Sundance Update - Mike scams into party, Mike gets Punked, Mike interviews Hal Hartley 

Quick and raw, here we go, here's pics from last few days, and here's the rest:

Picking up from where I left off - the Reduser.net party was in the same condo as the Red party - Jarred of dvxuser.com started a new site specifically for Red, and he also used it as an opportunity to promote a new service called Rocket Indie, a self distribution solution for independent content. They handle DVD replication and packaging and order fulfillment and credit card processing. FAQ page here, I'll find out more and report back.I hadn't realized that Jarred had been a DP and Nick (other guy involved with Rocket Indie) had been director of the film Shadow Company, a good doc I saw earlier this year at SXSW about private mercenaries working in Iraq. (Really good, go see it.)

Hung out, talked to a bunch of folks, met some new prospective clients, and after a while was ready to hit another party - I'd heard that HD House was having a party, and that sounded like a good place to hit up potential new clients (detect a theme here?).

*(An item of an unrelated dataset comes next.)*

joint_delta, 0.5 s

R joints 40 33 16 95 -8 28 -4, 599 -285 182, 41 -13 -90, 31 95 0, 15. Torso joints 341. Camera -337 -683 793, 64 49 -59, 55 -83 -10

Partying in Sundance has it's price - I was standing in the kitchen, and the attractive woman walks up, stands right in front of me, and says "Are you Mike Curtis from HD for Indies?" "Yes?" I say...."I want to f*ck you...." she says, with a profoundly effective sultry look in her eye. (Hang on, this isn't going to turn into a "Dear Penthouse, I never thought this would happen to me...." letter.)

I know this isn't right or real, but I don't know what's going on. Suddenly, somebody starts busting out laughing...and it is Thor Wixom, with whom I'd been jokingly lamenting the limits of my geek cred with the night before, saying it was fun and all but would never yield rock star status. So of course, he convinced his wife's best friend to punk me in this fashion.

What do I do? Stand there and turn beet red.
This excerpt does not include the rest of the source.